Characterisation of groundwater recharge conditions and flow mechanisms in bedrock aquifers of the Johannesburg area, South Africa

Groundwater is the major source of water and a critical resource for socioeconomic development in semi-arid environments like the Johannesburg area. Environmental isotopes are employed in this study to characterise groundwater recharge and flow mechanisms in the bedrock aquifers of Johannesburg, which is known for polluted surface water. With the exception of boreholes near the Hartbeespoort Dam, groundwater in the study area was derived from meteoric water that has undergone some degree of evaporation before recharge, possibly via diffuse mechanisms. Boreholes that tap groundwater from the Transvaal Supergroup Formation show depletion in O-18 and H-2 values. This is attributed to diffuse recharge through weathering fractures at high elevation that are undergoing deep circulation or recharge from depleted rainfall from the high-latitude moisture sources. The influence of focused recharge from the Hartbeespoort Dam was observed in the boreholes north of the dam, possibly as a result of the north-south trending fault lines and the north-dipping fractures in the bedding planes of quartzites. This is also supported by a reservoir water budget method which indicated a mean annual net flux of 2,084,131m(3) from Hartbeespoort Dam recharging groundwater per annum.
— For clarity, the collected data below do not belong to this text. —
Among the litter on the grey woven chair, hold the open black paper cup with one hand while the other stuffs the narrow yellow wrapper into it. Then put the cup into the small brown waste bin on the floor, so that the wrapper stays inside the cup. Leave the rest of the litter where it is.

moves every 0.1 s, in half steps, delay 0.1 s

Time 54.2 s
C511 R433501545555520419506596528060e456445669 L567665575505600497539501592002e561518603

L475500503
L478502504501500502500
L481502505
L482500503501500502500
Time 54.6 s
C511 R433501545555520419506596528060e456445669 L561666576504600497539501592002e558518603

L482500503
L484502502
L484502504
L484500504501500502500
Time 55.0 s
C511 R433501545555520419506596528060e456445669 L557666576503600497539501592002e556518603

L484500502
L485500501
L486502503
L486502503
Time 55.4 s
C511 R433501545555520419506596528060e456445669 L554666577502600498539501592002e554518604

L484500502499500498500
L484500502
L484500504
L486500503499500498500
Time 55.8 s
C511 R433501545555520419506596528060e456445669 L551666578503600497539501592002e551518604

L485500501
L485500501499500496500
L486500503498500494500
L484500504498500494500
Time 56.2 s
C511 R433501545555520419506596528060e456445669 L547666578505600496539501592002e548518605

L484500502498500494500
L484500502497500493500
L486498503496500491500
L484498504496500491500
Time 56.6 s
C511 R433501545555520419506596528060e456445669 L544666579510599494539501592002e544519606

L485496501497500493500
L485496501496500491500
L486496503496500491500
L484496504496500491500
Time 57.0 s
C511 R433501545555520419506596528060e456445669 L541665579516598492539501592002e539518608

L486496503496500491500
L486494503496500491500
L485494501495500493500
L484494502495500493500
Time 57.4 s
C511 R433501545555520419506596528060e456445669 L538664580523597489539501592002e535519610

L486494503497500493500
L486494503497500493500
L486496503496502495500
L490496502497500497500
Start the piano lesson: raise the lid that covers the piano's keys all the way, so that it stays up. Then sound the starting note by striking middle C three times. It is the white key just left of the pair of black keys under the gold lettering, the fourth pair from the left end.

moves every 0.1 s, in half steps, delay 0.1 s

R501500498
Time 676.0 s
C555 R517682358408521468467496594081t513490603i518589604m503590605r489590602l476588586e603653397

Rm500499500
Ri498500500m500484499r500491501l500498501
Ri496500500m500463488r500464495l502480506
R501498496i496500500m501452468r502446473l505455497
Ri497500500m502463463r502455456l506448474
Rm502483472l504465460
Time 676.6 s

Using tritium in the dam and boreholes located at 750m and 5400m downstream, average groundwater flow velocity was estimated as 202m/year. An open system was observed in shale, andesite and granitic-gneiss aquifers indicating soil CO2 as a dominant source of carbon (C-13) in groundwater. A closed system was also observed in dolomitic aquifers indicating carbonate dissolution as the predominant source of carbon.